Tesla is facing a sharp decline in European sales, with February figures showing a staggering 47% drop compared to the same month last year. According to data from Hungary’s Portfolio, the EV giant’s struggles extend into 2025, with sales for the first two months plummeting by nearly half.
While the broader European auto market saw only a modest decline—down 3.4% in February—electric vehicle (EV) sales surged by almost 24%. Yet, Tesla found itself bucking that trend in all the wrong ways. Even in Germany, where overall EV sales jumped 31%, Tesla’s sales nosedived by more than 70%. Similar steep declines were recorded in France (45%), Portugal (50%), Sweden (42%), and Norway (48%).

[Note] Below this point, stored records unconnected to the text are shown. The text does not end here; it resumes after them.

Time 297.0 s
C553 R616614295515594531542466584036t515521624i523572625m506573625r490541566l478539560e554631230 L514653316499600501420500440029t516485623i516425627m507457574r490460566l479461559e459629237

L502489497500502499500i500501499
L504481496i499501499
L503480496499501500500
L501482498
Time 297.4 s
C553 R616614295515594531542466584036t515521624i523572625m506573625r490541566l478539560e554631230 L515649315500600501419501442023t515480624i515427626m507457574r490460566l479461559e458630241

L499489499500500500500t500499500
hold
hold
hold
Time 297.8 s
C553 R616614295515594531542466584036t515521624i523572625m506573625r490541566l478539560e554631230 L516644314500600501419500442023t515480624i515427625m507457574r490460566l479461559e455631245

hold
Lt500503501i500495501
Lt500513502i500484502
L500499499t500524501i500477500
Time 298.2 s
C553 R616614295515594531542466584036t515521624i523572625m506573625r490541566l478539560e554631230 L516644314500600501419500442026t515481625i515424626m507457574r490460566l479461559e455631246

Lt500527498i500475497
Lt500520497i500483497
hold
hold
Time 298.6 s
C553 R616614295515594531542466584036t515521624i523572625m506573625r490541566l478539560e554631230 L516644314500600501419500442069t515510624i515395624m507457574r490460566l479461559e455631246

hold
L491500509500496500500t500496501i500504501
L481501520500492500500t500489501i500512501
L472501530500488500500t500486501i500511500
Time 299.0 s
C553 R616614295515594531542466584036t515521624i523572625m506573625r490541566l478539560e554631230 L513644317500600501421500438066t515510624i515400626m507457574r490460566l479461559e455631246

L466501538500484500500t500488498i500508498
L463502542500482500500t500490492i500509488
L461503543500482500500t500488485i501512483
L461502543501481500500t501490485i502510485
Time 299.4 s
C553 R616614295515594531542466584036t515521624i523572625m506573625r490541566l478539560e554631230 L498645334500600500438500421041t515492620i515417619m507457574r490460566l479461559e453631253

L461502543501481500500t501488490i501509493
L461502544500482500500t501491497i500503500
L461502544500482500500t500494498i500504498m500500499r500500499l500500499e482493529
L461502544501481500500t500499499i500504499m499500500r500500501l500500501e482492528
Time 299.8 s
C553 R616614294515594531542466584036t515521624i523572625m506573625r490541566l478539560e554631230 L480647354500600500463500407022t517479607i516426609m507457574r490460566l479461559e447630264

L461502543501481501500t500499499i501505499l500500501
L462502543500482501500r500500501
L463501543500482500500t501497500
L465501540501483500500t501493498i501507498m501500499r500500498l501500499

Industry analysts point to multiple factors behind the slump, including production delays tied to the refreshed Model Y and supply chain issues from Tesla’s Chinese factory. But these alone don’t fully explain the dramatic collapse. Observers suggest Elon Musk’s increasingly vocal political stances—particularly his engagement with right-wing parties like Alternative for Germany (AfD)—may be souring European consumers on the brand.
Tesla’s troubles aren’t confined to Europe. Sales in China also took a major hit in February, plunging 49%—marking the lowest sales figures since mid-2022. Once commanding over 16% of China’s EV market, Tesla now holds a mere 4.3%. In Europe, its share of the total EV market slipped from 2.8% to 1.8% year-over-year.
Despite these setbacks, Musk has defied doubters before. Tesla still has several high-profile projects in development, including the Optimus humanoid robot and robotaxis. Meanwhile, his other ventures continue to thrive—SpaceX is now valued higher than Musk’s Tesla shares, and X (formerly Twitter), which critics once predicted would go bankrupt, has rebounded to its original purchase price.
While Tesla’s European decline is undeniable, history suggests it may be too soon to count Musk out.